What is USE_TENSORRT flag used for?

I’ve built Pytorch from source for Jetson Xavier successfully, and I am now interested in accelerating inference. What does the USE_TENSORRT flag accomplish? Seems like without this flag I could convert my model to ONNX, build the engine and call the NVinfer API directly?

Thanks,
Rich

AFAIK:
Hi, when I wanted to compile Pytorch I checked for this flag. AFAIK it enables your Pytorch to use NVIDIA TensorRT library.

Hopefully, any source building works even with e.g. 3.5 capability value in TORCH_ARCH with USE_TENSORRT set.
Quoting TensorRT site:
You can import trained models from every deep learning framework into TensorRT. After applying optimizations, TensorRT selects platform specific kernels to maximize performance on Tesla GPUs in the data center, Jetson embedded platforms, and NVIDIA DRIVE autonomous driving platforms.
With TensorRT developers can focus on creating novel AI-powered applications rather than performance tuning for inference deployment.

CCMake Hint:
obrázok

Supported HW (Cuda Capability > 5):

Anyone got to the bottom of this? I have been trying to make my pytorch models infer with tensorRT but it’s been pretty painful. The ONNX route kind of works but is not ideal. Then there are torch2trt and TRTtorch which are beta/alpha projects from nVidia. Is pytorch working to support a nvinfer/TensorRT backend?

@rafale77
You may want to check out pytorch-quantization maintained by NVIDIA.

According to the documentation they support post-training quantization and quantized fine-tuning.
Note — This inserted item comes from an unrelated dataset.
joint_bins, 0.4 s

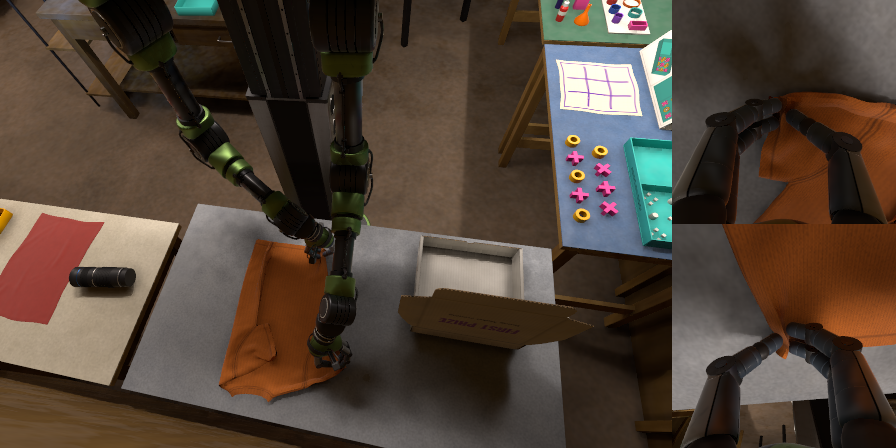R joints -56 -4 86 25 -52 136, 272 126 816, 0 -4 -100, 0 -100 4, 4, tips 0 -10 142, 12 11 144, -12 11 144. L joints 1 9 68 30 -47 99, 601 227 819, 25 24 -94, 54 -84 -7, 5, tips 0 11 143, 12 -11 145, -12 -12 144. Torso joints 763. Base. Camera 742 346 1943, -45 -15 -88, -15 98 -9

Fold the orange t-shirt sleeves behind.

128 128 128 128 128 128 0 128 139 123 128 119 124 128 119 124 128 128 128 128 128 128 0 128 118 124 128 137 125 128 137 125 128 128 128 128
The USE_TENSORRT flag probably does many things in the build, but at least one of the things it does is try to build the onnx-tensorrt package from github. The thing is though, the submodule pointer in the pytorch repo still points to a 2019 tag/commit from the onnx-tensorrt repo, when there have been several releases since then. That commit builds against a rather old version of TensorRT, I think pre 7.0.x releases, so there is no way onnx-tensorrt builds in the pytorch tree against any reasonably new TensorRT API / version. This leads me to conclude that the USE_TENSORRT flag is not supported, because if it were, the pytorch maintainers would at least update the submodule pointer and document what version of TensorRT to build against. My guess is they started down some route of making a TRT inference backend for pytorch but abandoned it and haven’t cleaned up the repo or cmake/setup.py options.